V. MOTION TO STRIKE PARAGRAPHS FROM THE NOTICE OF APPEAL

A. RELEVANT PROVISIONS

[36]  The relevant provisions of the Rules are as follows:

7. A failure to comply with these rules is an irregularity and does not render a proceeding or a step, document or direction in a proceeding a nullity, and the Court,

(a) may grant all necessary amendments or other relief, on such terms as are just, to secure the just determination of the real matters in dispute, or

(b) only where and as necessary in the interests of justice, may set aside the proceeding or a step, document or direction in the proceeding in whole or in part.

8 A motion to attack a proceeding or a step, document or direction in a proceeding for irregularity shall not be made,

(a) after the expiry of a reasonable time after the moving party knows or ought reasonably to have known of the irregularity, or

(b) if the moving party has taken any further step in the proceeding after obtaining knowledge of the irregularity, except with leave of the Court.

21 (1) Every proceeding to which the general procedure in the Act applies shall be instituted by filing an originating document in the Registry

(a) in Form 21(1)(a) in the case of an appeal from an assessment under the Income Tax Act, the Petroleum and Gas Revenue Tax Act, the Excise Tax Act, the Customs Act, the Air Travellers Security Charge Act, the Excise Act, 2001 or the Softwood Lumber Products Export Charge Act, 2006;
. . .

48 Every notice of appeal shall be in Form 21(1)(a), (d), (e) or (f).

53 (1) The Court may, on its own initiative or on application by a party, strike out or expunge all or part of a pleading or other document with or without leave to amend, on the ground that the pleading or other document

(a) may prejudice or delay the fair hearing of the appeal;

(b) is scandalous, frivolous or vexatious;

(c) is an abuse of the process of the Court; or

(d) discloses no reasonable grounds for appeal or opposing the appeal.

(2) No evidence is admissible on an application under paragraph (1)(d).

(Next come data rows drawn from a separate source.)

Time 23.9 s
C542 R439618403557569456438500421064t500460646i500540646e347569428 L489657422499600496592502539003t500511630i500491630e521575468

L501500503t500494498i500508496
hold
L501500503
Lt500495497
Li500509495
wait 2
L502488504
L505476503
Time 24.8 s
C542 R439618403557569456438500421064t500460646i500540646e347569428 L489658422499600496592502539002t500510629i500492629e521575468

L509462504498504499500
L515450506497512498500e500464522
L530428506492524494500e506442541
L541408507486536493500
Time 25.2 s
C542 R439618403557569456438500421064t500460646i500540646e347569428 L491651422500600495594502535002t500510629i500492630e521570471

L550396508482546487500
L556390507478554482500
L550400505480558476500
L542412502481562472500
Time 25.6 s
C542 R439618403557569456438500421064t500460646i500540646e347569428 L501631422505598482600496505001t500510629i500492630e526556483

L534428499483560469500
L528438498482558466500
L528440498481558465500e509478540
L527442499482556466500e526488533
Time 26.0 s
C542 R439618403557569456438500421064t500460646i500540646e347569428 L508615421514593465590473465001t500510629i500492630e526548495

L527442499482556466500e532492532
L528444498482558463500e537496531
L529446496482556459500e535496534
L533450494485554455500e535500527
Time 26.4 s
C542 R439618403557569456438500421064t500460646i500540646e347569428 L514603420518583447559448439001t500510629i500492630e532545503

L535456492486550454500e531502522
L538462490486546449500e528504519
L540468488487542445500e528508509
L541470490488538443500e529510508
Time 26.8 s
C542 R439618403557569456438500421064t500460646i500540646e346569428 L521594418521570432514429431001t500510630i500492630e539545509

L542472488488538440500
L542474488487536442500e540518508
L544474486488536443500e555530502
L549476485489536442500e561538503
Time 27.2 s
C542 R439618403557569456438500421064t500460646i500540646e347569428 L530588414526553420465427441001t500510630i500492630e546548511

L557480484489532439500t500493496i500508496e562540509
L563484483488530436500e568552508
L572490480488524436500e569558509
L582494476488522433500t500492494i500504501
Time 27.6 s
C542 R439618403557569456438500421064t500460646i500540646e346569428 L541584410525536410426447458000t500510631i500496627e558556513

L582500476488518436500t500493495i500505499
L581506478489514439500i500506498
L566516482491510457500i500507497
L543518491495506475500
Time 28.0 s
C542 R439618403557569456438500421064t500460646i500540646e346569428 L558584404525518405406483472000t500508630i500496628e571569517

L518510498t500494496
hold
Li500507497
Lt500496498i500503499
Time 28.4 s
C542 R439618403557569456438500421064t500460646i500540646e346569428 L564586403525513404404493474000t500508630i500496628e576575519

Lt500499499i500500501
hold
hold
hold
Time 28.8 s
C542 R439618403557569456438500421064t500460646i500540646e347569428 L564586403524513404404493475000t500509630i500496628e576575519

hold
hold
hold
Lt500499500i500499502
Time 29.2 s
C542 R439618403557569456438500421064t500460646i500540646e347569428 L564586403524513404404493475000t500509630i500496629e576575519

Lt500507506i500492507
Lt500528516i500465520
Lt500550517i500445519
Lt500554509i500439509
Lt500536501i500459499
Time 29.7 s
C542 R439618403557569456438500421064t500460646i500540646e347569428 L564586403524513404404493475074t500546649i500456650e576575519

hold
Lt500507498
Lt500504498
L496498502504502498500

(3) On application by the respondent, the Court may quash an appeal if

(a) the Court has no jurisdiction over the subject matter of the appeal;

(b) a condition precedent to instituting an appeal has not been met; or

(c) the appellant is without legal capacity to commence or continue the proceeding.

FORM 21(1)(a)

. . .

(c) Relate the material facts relied on,

(d) Specify the issues to be decided,

(e) Refer to the statutory provisions relied on,

(f) Set forth the reasons the appellant intends to rely on,

(g) Indicate the relief sought, and

(h) Date of notice.

. . .

VI. POSITIONS OF THE PARTIES

[37]  The respondent submits that the Court should remove the following from the notice of appeal:

  • a) paragraphs 7, 32, 34, 35, 48, 49, 50, 51, 52, 53, 54, 60, 68, 70, 71 72, 73, 74, 75, 76, 77, 78, 79, 80, 81, 82, 83, 84, 85, 86, 87, 88, 89, 93, 94, 96, 99, 100, 101, 103, 105, 106, 107, 108 and 109, because they do not follow Form 21(1)(a) of the Rules. It submits that certain allegations are not material facts and that all of the facts must be found in a section entitled “Facts”;

  • b) paragraphs 32, 34, 35, 48, 49, 50, 51, 52, 53, 54, 70, 71, 88, 89, 93, 94, 96, 99, 100, 101, 105, 106 and 107, because they are argumentative or interpretive in nature and disclose no facts despite being listed in the “Statements of Facts” section. According to the respondent, these are legal conclusions with no probative value;

  • c) paragraphs 7, 54, 60, 68, 72, 73, 74, 75, 76, 77, 78, 79, 80, 81, 82, 83, 84 and 85, because they disclose no reasonable grounds for appeal;

  • d) paragraphs 60, 72, 73, 74, 75, 76, 77, 78, 79, 80, 81, 82, 83, 84, 85, 86 and 106, because they are irrelevant given that they refer to the Minister’s conduct in making the assessment, whereas the issue consists of determining whether the net tax amount reported in the assessment is consistent with the ETA;

  • e) paragraphs 68, 72, 73, 74, 75, 76, 77, 78, 79, 80, 81, 82, 83, 84, 85, 86, 87, 101, 103, 108 and 109, because they are irrelevant given that they refer to a presumed duty to provide information of the Minister, whereas the issue consists of determining whether the net tax amount reported in the assessment is consistent with the ETA.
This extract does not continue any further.